Neuroprognostication in Patients Receiving Therapeutic Hypothermia Following Cardiac Arrest

Abstract & Commentary

By David J. Pierson, MD, Professor Emeritus, Pulmonary and Critical Care Medicine, University of Washington, Seattle.

This article originally appeared in the April 2012 issue of Critical Care Alert. It was peer reviewed by William Thompson, MD. Dr. Thompson is Associate Professor of Medicine, University of Washington, Seattle. Drs. Pierson and Thompson report no financial relationships relevant to this field of study.

Synopsis: Although current guidelines recommend delaying neuroprognostication during therapeutic hypothermia following resuscitation from cardiac arrest, this review of 55 consecutive patients so managed found that a "poor prognosis" designation was arrived at during the hypothermia period in most of them, including six patients who were eventually discharged with a favorable neurologic outlook.

Source: Perman SM, et al. Timing of neuroprognostication in postcardiac arrest therapeutic hypothermia. Crit Care Med 2012;40:719-724.

Therapeutic hypothermia (TH) has been widely adopted as a management strategy for patients who remain comatose after return of spontaneous circulation following cardiac arrest, as the only therapeutic intervention shown to favorably influence neurologic outcomes. Because sedation and paralysis are used, and because hypothermia itself depresses neurologic function, current guidelines recommend deferring neuroprognostication until the TH period is completed. In this retrospective review of patients managed with post-cardiac arrest TH in the medical and cardiac ICUs of two University of Pennsylvania hospitals, the authors sought to determine when neuroprognostication took place, how it was done, and what the patient outcomes were.
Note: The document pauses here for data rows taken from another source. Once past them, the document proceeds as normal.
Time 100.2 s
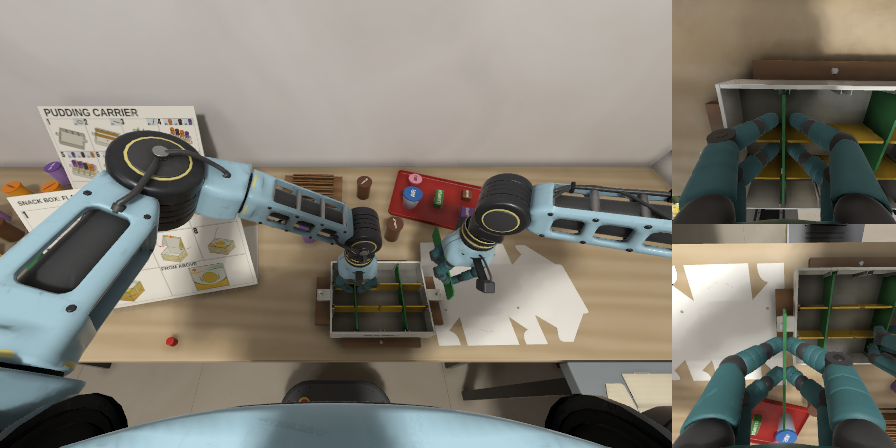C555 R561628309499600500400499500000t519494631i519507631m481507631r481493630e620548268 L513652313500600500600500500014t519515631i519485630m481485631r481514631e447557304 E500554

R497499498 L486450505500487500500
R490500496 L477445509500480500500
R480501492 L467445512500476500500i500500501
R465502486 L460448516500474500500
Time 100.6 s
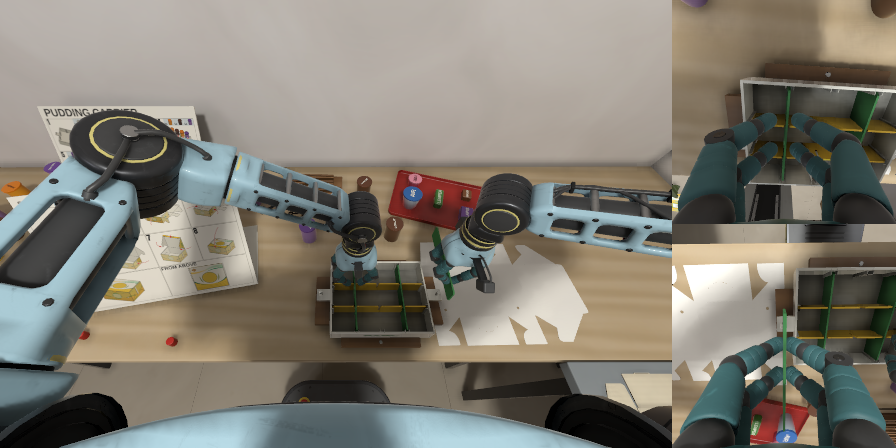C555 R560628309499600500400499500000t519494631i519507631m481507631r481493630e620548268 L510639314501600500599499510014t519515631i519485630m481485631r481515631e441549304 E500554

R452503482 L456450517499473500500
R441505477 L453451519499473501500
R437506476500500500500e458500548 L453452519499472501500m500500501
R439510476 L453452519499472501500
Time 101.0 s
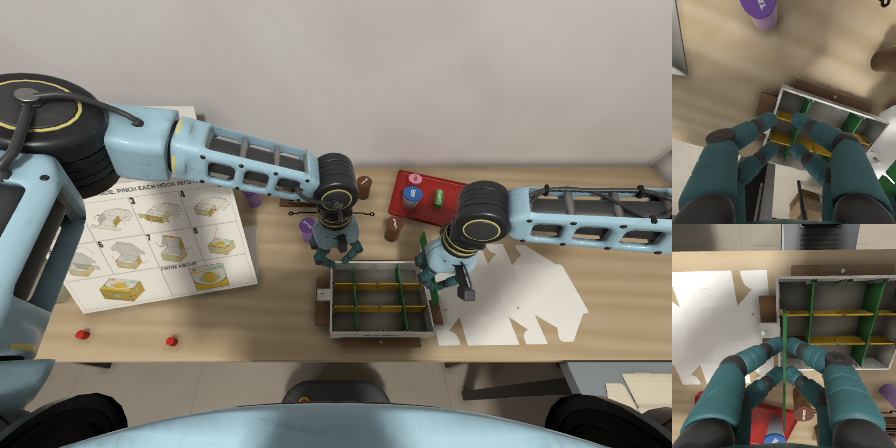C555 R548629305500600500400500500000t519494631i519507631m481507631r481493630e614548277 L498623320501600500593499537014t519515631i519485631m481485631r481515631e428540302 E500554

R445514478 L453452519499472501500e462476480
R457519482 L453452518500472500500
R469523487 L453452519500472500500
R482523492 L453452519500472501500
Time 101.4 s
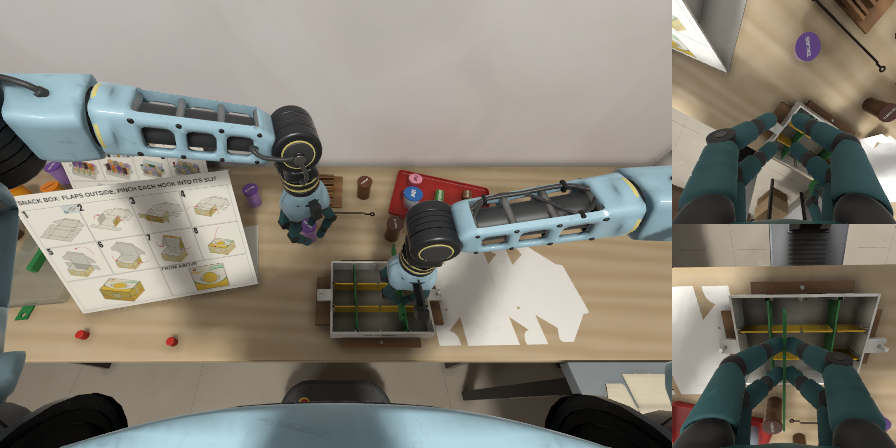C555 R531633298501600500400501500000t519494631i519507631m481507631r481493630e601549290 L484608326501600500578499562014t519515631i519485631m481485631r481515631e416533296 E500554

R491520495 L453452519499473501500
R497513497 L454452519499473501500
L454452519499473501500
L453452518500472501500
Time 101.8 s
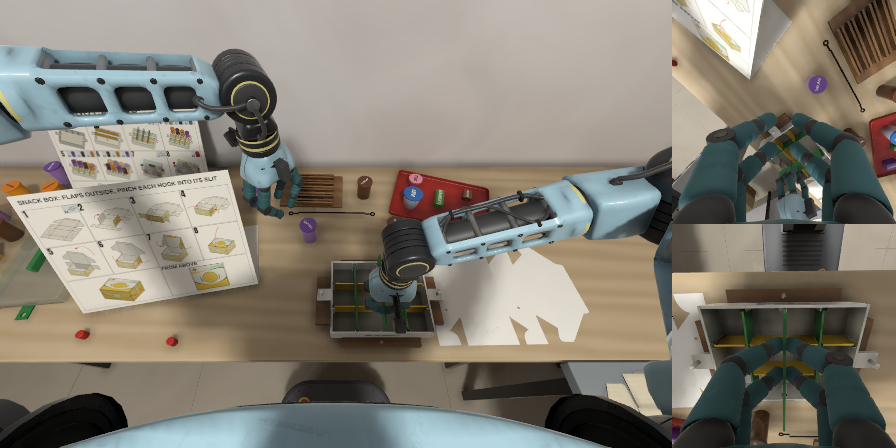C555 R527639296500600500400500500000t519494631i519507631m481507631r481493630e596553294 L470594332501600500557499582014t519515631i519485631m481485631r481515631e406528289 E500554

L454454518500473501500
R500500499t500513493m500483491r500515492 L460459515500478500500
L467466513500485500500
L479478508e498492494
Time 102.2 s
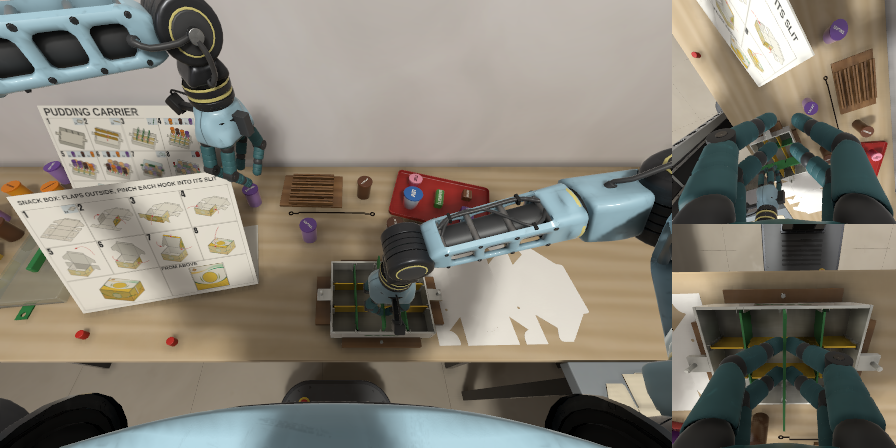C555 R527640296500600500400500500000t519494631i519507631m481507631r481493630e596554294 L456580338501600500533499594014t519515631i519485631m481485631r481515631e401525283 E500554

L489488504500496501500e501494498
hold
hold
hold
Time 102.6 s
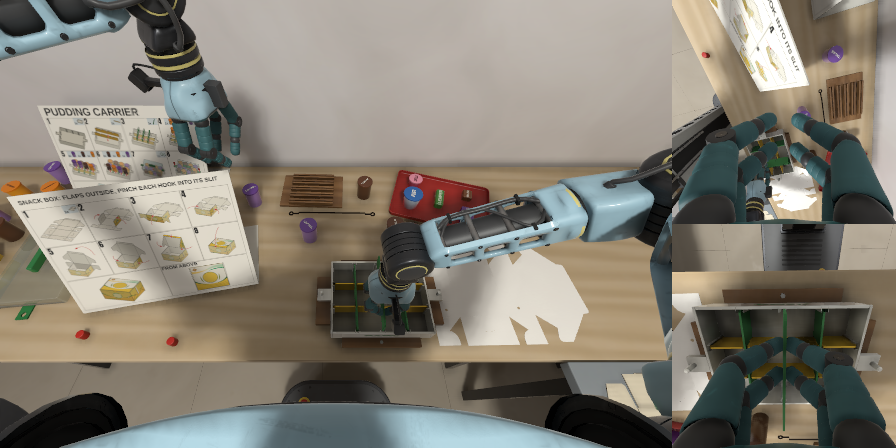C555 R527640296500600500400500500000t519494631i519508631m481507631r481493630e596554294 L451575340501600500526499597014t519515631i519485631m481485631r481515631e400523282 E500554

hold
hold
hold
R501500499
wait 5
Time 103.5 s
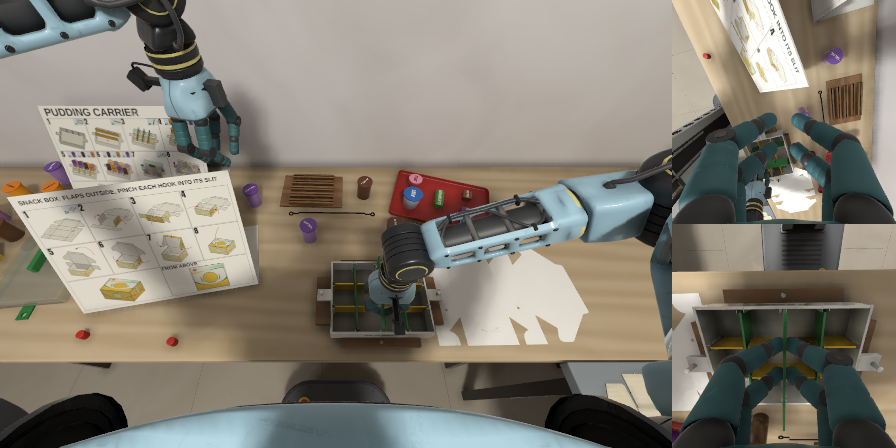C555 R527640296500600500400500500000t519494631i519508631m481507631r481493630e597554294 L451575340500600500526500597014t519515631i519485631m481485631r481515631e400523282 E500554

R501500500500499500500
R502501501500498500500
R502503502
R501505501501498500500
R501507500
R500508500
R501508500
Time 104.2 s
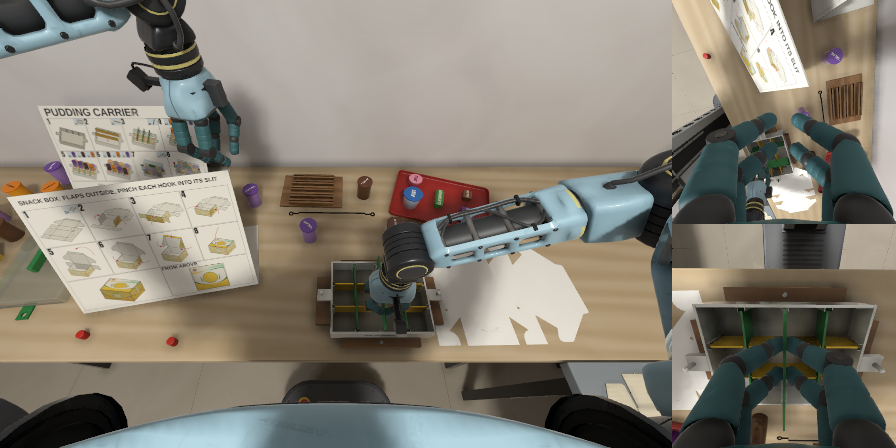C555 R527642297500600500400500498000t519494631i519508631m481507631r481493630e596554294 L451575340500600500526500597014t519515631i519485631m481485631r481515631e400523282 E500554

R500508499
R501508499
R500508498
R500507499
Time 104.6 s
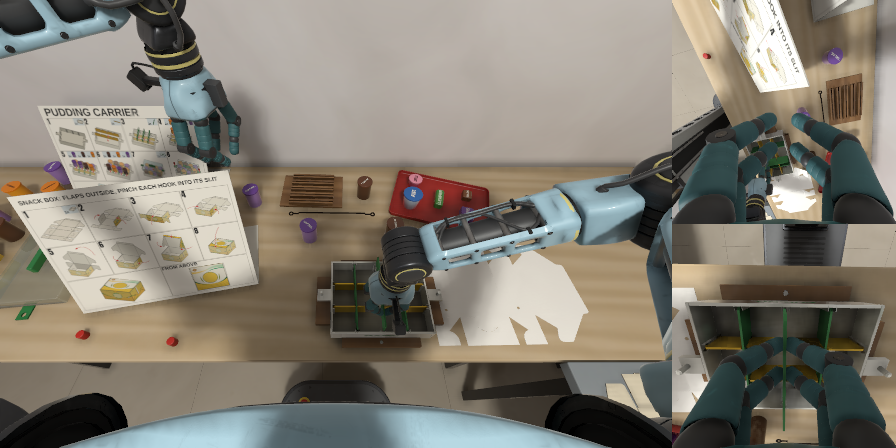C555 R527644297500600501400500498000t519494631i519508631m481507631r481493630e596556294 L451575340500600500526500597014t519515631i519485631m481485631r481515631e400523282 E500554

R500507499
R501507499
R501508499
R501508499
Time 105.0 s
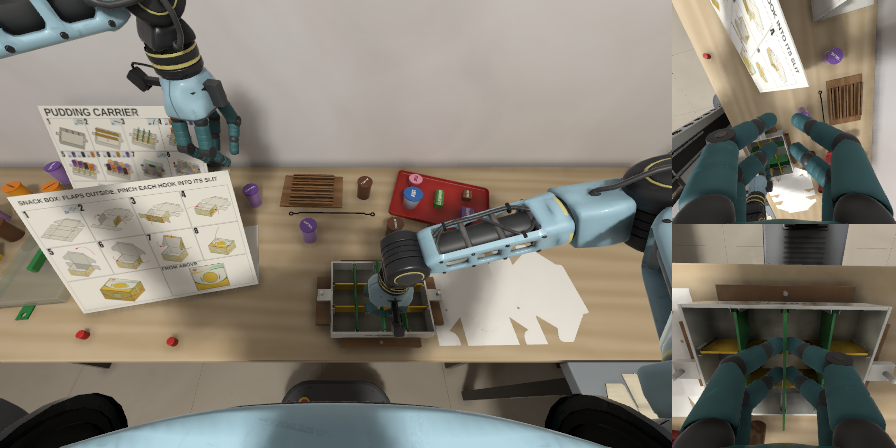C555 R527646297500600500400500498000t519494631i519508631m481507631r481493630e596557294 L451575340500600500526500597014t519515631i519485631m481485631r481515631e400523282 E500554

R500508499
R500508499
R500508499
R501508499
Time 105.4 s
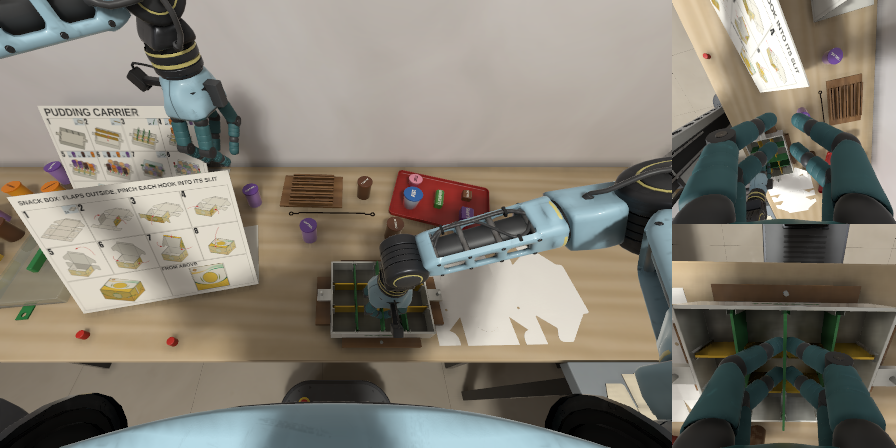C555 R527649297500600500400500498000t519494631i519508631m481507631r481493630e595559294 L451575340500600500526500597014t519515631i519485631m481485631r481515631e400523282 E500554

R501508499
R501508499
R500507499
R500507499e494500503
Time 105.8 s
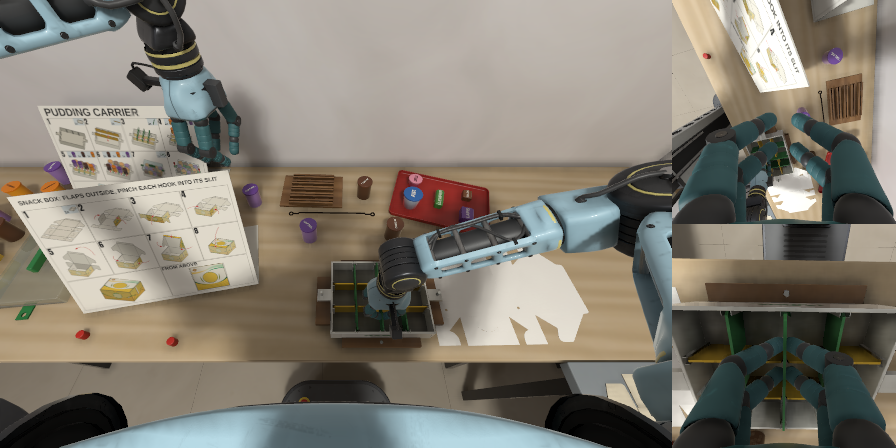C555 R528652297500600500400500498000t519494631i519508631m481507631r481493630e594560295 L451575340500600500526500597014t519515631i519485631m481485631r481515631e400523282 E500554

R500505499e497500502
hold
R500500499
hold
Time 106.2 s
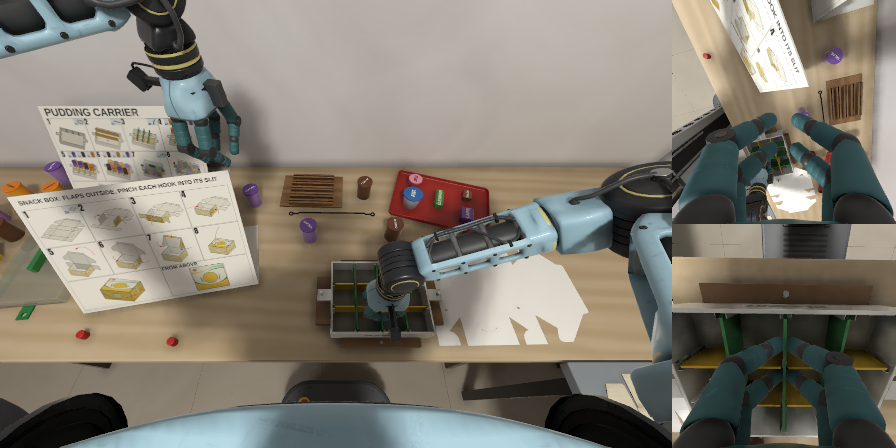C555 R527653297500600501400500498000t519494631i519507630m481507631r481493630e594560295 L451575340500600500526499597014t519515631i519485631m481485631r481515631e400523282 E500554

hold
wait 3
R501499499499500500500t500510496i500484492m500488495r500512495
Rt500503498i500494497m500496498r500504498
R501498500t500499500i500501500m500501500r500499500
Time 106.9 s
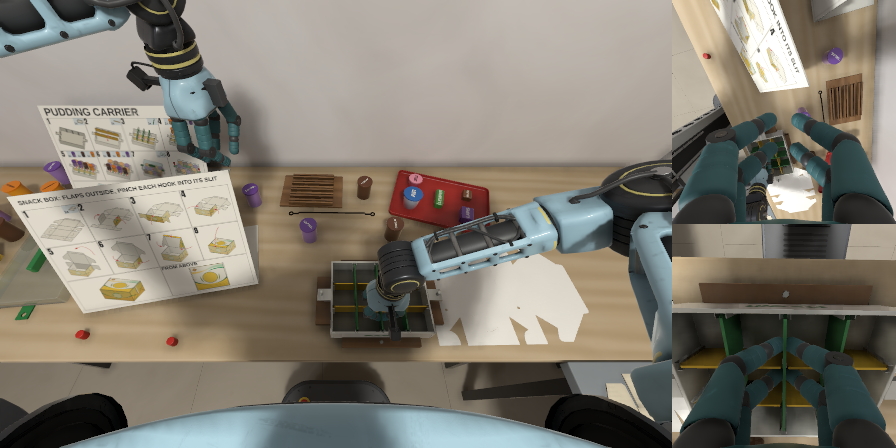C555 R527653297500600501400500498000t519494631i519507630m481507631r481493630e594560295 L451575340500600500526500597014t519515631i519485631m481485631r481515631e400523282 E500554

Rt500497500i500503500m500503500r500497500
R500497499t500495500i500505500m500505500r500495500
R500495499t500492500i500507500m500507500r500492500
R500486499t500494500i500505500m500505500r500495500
During the 3.5-year period covered by the study, TH was carried out by means of a protocol. Adult patients who had return of spontaneous circulation following cardiopulmonary resuscitation after primary cardiac arrest and whose Glasgow Coma Scale scores were less than 6 were included, so long as they did not have do-not-resuscitate status or another specific contraindication. Hypothermia (32-34° C) was induced using cold intravenous saline and external cooling body wraps, and was maintained for 24 hours once the target temperature was attained. Active rewarming at 0.25-0.50° C/h was then undertaken. Sedating and paralyzing agents were used throughout the TH period, the latter being discontinued once normothermia was reached. For this study, the "intra-TH" period was defined as extending from resuscitation through 15 hours following attainment of normothermia. Patients who survived to discharge were designated according to cerebral performance category as good (full function), moderate cerebral disability (disabled but independent), severe cerebral disability (conscious but disabled and dependent), coma/vegetative state (unconscious), or dead or brain dead.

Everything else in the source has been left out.